Healthcare, Heal Thyself
James Hereford, president and CEO of Fairview Health Services, a nonprofit academic health system based in Minneapolis, describes the economics of his industry as “a weird dance.” He says, “Traditionally, payers and providers have been so separate and so at odds, we’re almost competing with each other rather than competing for how we can improve care and make outcomes better.”
For years, there has been a cry for healthcare delivery and economics to be transformed from the fee-for-service model, in which providers receive payment for specific services. COVID-19, testing healthcare like few other events, has put more urgency into the cry.
“Right now, fee-for-service provides no incentive for wellness,” says Dave Morlock, managing director and co-head of the health system’s mergers and acquisitions practice at Cain Brothers, a division of KeyBanc Capital Markets. “It causes providers to invest in profitable services rather than necessary services the community needs. There are economic incentives to overtreat, but more care doesn’t necessarily mean better care.”
These issues existed before the pandemic, but COVID-19 revealed how ill-prepared hospitals and physician groups were for the economic shock caused by the increase in patient volumes. “It’s a thin-margin business,” Morlock says. “All those cracks in the economic system were exposed.”
The Current Approach Works for No One
The traditional healthcare model is not working for anyone, growing into one of the largest household expenditures in the United States and accounting for 18% of the economy. “Unexpected medical costs are placing significant financial burdens on families, resulting in an inability to pay,” says Agapito Morgan, senior vice president, commercial healthcare leader, for KeyBank. “Providers are typically collecting less than 50 cents on the dollar owed by patients.”
There is growing momentum to shift to a value-based model focused on patient wellness and prevention, which ultimately will reduce the amount of hospital stays and services needed. “Providers that engage in value-based care and take the top-line insurance risk were in a much better position to deal with the financial crisis that came on the heels of the pandemic than providers that depend on patient volumes,” Morlock says.

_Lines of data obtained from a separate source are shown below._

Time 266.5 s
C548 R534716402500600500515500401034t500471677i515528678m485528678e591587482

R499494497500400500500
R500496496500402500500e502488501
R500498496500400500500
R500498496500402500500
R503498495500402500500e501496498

The call for value-based care faces numerous obstacles, however. Large healthcare systems have invested in buildings and other assets designed for a fee-for-services world. Both providers and insurance companies have underinvested in technology to allow billing and care systems to exchange information, and they have failed to provide consumers with transparency on the true cost of care. In addition, big health systems tend to be large employers, so any change that stokes fears of job loss brings up resistance from politicians in both parties.

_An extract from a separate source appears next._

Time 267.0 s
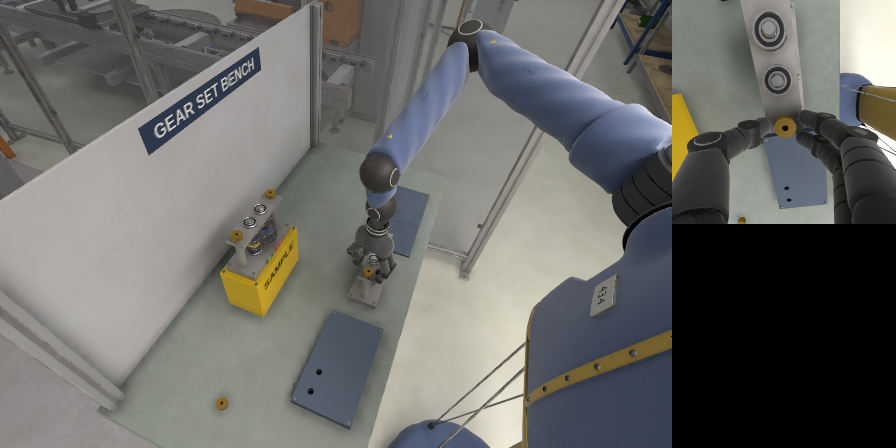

“The major obstacles are all-around inertia,” Morgan says. “The current billing system would need to be revamped. Health plans, providers, employees and Washington, D.C., need to work together—and those are split groups with disparate motivations and goals.”
Signs of Change Emerging
Despite these stumbling blocks, the specter of healthcare costs continuing to spiral upwards, while care degrades, is leading to widespread acknowledgement that transformation is needed. “We will not transform healthcare until we transform the way we pay for healthcare,” Morlock asserts. Signs of change are emerging in both the private and government space.
In the past few years, the drive for value-based care has resulted in risk-sharing agreements among providers, insurance companies, medical device firms and others in the complex healthcare ecosystem. “New physicians’ groups created their mission and infrastructure to take risks,” says Rob Fraiman, president of Cain Brothers. “They are only treating a small portion of the population these days, but that’s where the investment dollars are flowing.”

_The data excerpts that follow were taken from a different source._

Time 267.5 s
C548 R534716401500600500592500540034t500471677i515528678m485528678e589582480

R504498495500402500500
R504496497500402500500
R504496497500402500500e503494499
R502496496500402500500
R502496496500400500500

The federal government is pushing for 50% of traditional Medicare Advantage payments to be tied to value-based care models within the next couple of years. “Medicare Advantage is the blueprint for how value-based care will play out,” Morlock says. “The blueprint is manifesting itself in the background of the consolidation and acquisition of physician groups, because healthcare systems and insurance companies will need to integrate and coordinate physicians at large scale to improve outcomes and lower costs.”
COVID-19 has not only exposed the issues, but also revealed some of the possibilities in reimagining healthcare. For example, during the pandemic, loosening of federal regulations led to unprecedented adoption of telehealth services.
“The reimbursement for telehealth, historically, was so low that it was against providers’ economic self-interest to interact with people that way, rather than bring them into an exam room,” Hereford says. “Once that changed, I was amazed at the speed of adoption of telehealth, especially for specialty services.”
Fairview has also partnered with a technology startup that can pull information out of electronic medical records and make them more visible. This data, combined with artificial intelligence, can guide physicians on providing better care and direct hospitals to make a better impact. Hereford sees initiatives like this—key to a value-based model—becoming more common.
“I’ve been in healthcare for 35 years, and healthcare has been in avoidance mode of major transformational change for 35 years,” he says. “Now is the time that begs for transformation of care delivery—not just how we can do more with less, but also how can we do things differently.”